Redefine what is acceptable
Is what you have seen above ‘acceptable’?
What will you tell people when a Hospital or School catches fire? What about a Daycare or Seniors home?
Should this be “ACCEPTABLE” for our political representatives to do nothing about? And if they do nothing, who else but them should be held accountable after years of its customers, engineers, installers and more telling them about this? We are tired of the blame game.
Politicians, utilities and meter makers have no one to blame but themselves collectively. According to what we've seen, it has been a group effort — by all of them — to get these meters on homes.
Notice His Current Role ? BILL BOYD- Minister RESPONSIBLE for SASKPOWER
Bill you and your team had the ‘authority’ to take them off, which means it was you are your team who are liable for putting them on… perhaps you just realized this recently. Better late than never I suppose.

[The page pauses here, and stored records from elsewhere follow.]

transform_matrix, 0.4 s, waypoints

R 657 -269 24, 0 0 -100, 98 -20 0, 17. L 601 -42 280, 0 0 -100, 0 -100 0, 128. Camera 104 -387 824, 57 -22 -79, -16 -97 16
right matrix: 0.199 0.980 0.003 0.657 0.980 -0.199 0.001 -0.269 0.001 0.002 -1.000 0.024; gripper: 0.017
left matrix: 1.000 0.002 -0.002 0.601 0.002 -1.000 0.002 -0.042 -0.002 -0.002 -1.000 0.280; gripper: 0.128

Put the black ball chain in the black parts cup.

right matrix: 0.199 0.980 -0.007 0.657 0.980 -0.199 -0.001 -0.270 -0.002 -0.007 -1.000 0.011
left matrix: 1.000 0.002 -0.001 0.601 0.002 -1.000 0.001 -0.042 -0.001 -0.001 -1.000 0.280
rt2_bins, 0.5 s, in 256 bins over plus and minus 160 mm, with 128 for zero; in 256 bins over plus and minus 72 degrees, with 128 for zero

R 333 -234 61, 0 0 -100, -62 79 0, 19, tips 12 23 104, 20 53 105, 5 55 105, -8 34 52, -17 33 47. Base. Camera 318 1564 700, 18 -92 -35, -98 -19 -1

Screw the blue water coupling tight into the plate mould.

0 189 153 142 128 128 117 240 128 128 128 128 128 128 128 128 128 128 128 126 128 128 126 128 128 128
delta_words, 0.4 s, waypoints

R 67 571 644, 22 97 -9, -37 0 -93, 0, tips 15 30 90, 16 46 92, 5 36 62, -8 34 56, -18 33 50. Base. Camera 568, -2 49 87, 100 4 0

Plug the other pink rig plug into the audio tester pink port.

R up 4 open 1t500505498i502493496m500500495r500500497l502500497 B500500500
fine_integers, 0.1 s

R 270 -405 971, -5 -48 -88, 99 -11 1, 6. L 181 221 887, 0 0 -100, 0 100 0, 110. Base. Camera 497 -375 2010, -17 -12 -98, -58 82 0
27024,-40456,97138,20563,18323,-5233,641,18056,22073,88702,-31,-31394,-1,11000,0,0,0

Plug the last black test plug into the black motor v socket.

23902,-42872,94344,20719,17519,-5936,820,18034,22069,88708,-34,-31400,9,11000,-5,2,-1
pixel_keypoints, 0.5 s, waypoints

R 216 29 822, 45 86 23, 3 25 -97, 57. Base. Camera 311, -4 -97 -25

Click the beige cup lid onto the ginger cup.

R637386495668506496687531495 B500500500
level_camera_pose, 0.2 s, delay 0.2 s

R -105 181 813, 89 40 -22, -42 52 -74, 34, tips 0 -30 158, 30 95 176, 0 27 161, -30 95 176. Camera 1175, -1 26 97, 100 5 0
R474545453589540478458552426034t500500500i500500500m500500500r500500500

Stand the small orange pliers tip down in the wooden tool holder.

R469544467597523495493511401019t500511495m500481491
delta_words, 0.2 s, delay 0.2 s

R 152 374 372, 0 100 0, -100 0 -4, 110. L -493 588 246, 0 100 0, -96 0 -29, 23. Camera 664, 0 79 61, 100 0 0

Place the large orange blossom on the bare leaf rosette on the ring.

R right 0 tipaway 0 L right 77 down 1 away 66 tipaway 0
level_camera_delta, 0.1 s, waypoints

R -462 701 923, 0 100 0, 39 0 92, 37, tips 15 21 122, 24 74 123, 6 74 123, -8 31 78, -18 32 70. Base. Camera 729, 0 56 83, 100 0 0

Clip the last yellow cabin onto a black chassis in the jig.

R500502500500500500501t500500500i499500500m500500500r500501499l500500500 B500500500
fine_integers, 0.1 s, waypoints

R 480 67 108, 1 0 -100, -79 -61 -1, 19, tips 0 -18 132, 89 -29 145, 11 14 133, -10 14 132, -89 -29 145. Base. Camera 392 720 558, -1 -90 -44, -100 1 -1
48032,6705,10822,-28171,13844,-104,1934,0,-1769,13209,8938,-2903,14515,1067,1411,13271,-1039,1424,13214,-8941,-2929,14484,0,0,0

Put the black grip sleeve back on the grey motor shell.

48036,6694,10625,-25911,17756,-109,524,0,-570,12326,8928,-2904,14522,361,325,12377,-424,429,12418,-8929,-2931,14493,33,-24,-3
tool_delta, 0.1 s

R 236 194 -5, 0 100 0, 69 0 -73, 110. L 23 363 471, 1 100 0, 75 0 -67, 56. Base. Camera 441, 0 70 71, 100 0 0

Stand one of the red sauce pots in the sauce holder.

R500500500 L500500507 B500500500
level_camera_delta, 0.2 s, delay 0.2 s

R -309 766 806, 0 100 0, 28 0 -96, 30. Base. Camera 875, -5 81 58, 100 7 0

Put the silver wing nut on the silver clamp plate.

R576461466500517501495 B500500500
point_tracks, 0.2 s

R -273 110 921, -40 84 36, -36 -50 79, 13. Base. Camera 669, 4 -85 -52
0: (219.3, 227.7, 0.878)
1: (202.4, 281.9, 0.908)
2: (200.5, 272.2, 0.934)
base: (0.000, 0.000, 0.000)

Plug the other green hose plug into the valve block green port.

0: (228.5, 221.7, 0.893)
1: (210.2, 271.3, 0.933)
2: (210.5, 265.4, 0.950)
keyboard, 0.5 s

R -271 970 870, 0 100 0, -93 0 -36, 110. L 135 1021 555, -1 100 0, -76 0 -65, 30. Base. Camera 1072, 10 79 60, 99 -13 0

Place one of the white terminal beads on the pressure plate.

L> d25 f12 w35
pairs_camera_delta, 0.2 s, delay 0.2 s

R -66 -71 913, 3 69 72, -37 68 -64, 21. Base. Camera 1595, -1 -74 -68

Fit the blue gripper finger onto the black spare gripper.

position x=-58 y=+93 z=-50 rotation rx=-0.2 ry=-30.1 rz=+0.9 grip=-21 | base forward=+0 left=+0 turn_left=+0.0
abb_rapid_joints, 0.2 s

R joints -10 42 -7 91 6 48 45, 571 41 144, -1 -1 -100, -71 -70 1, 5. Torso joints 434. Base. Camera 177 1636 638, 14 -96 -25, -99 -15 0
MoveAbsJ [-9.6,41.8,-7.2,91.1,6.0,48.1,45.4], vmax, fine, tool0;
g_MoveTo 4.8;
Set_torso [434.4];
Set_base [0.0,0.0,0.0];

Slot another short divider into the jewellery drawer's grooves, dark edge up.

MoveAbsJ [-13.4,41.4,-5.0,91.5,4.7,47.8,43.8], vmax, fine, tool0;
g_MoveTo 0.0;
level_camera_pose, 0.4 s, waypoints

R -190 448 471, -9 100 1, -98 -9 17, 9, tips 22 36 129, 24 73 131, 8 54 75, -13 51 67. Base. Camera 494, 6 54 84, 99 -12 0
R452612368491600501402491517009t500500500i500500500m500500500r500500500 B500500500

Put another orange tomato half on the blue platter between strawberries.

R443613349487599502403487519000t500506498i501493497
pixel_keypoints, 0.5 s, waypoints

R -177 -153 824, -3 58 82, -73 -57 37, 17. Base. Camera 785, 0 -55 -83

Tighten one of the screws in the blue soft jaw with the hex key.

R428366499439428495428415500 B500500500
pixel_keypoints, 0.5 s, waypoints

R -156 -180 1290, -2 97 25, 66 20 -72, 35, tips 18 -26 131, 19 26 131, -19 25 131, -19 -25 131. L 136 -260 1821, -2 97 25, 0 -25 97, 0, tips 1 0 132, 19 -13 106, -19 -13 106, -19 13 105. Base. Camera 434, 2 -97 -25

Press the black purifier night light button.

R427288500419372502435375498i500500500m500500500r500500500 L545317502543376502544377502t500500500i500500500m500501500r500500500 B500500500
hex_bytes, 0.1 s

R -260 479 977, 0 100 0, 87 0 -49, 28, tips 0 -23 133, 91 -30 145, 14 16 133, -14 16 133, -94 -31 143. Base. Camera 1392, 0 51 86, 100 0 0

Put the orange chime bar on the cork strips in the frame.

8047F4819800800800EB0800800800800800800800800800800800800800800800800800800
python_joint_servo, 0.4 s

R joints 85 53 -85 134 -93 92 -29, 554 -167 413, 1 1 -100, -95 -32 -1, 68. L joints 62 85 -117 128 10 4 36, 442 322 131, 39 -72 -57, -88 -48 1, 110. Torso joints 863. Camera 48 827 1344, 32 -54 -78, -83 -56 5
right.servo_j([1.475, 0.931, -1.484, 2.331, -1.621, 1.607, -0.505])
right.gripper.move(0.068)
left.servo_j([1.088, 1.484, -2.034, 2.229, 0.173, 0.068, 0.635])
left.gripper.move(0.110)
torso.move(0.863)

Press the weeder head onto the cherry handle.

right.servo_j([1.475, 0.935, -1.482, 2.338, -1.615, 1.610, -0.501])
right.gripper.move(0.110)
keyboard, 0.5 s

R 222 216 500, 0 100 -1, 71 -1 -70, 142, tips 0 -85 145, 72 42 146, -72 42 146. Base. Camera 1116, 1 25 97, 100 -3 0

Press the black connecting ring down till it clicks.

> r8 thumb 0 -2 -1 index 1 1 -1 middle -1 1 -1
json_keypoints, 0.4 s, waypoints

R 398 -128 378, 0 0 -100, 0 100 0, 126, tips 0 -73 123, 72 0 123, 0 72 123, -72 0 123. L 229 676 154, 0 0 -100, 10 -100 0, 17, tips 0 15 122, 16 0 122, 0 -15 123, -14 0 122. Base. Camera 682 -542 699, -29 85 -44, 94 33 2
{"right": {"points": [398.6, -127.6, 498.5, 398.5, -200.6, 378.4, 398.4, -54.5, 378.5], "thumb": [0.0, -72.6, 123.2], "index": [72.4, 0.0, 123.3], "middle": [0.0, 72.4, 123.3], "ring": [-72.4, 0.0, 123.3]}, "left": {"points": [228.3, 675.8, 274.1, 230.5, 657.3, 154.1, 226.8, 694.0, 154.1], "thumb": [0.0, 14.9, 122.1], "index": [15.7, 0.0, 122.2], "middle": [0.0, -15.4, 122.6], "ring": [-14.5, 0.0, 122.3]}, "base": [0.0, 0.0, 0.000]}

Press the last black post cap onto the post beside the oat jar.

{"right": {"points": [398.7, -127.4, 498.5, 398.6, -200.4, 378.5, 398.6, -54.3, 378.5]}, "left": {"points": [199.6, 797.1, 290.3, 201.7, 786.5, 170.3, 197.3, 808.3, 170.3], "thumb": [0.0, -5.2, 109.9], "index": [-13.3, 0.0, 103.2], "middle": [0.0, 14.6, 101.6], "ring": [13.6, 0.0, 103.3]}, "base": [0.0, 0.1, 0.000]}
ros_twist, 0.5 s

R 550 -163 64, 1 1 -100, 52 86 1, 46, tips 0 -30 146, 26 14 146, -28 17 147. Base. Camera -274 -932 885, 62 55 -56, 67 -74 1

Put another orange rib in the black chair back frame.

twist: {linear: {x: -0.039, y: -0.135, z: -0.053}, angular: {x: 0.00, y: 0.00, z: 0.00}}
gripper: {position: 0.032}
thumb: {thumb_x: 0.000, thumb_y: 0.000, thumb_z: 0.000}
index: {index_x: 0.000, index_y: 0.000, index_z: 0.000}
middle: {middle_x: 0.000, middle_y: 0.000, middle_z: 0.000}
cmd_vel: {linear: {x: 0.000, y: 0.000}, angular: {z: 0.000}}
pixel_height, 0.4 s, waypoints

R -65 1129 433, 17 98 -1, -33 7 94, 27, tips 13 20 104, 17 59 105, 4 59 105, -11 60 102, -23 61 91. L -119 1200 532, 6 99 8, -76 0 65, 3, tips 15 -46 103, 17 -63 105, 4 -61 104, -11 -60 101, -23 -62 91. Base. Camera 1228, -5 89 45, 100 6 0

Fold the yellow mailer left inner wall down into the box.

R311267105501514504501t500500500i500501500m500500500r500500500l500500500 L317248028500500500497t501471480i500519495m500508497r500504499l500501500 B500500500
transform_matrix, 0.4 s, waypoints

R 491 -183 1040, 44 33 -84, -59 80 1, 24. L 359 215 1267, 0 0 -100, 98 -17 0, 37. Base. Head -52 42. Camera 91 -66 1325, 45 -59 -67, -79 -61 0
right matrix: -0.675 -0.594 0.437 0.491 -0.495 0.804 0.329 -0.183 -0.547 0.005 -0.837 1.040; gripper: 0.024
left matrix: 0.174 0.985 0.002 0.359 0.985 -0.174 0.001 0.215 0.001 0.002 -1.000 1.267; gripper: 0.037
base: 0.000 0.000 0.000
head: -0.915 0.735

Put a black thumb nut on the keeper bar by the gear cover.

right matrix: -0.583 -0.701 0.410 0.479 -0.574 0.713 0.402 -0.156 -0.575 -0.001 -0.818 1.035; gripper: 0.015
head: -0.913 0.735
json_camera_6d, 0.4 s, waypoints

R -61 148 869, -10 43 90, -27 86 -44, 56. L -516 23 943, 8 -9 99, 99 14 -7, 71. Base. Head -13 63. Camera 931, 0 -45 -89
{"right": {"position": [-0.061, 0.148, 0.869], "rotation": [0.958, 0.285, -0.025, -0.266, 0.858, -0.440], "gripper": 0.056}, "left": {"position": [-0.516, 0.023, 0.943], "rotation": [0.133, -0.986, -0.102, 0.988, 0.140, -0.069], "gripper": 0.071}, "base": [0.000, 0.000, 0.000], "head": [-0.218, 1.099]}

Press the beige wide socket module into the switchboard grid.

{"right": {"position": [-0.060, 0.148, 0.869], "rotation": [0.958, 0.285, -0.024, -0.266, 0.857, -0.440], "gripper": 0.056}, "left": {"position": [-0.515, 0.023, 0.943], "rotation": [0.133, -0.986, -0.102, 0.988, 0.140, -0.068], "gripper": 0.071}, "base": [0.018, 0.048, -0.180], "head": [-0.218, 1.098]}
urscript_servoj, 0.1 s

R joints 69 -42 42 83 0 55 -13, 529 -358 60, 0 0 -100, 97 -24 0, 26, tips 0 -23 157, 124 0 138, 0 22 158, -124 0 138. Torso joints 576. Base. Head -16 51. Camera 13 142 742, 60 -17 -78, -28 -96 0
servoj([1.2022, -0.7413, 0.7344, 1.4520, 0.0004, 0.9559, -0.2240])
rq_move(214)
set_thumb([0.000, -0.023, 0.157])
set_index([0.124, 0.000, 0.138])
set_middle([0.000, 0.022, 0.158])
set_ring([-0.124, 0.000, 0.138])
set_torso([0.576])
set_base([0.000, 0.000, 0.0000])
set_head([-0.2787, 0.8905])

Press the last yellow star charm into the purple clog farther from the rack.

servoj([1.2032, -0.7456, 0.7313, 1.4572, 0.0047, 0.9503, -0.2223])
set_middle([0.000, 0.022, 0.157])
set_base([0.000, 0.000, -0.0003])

The irony is that some brave politicians could both score some points with their constituents AND distance themselves from being a future scape goat, possibly escape being held liable after the fires keep getting worse, put money back in people’s pockets AND protect their loved ones… all at the same time.
Why aren't more of them choosing the right choice? Seems like a no brainer to me.
The way forward
Politicians and lawyers can write and interpret laws all day long, but they cannot write nor change the laws of electricity nor the law of averages which will continue to let this issue fester until resolved. Blame does not end fires, nor does talk, only action.
Sadly, as has been the case this whole fiasco, there will be another fire and another and another we the people and our ‘civil servants’ need to wake up before tragedy strikes again and we need to make sure those decision makers and paper signers are NOT let off the hook for this whole mess.
With all of the issues to do with smart meters — from cost, to surveillance, to fires, to vulnerability, to mounting reports of health harm — the levels of irresponsibility throughout this agenda can be summed up in one word: criminal.
And it’s time that we hold their feet to the fire. It is time for responsibility, accountability, and liability.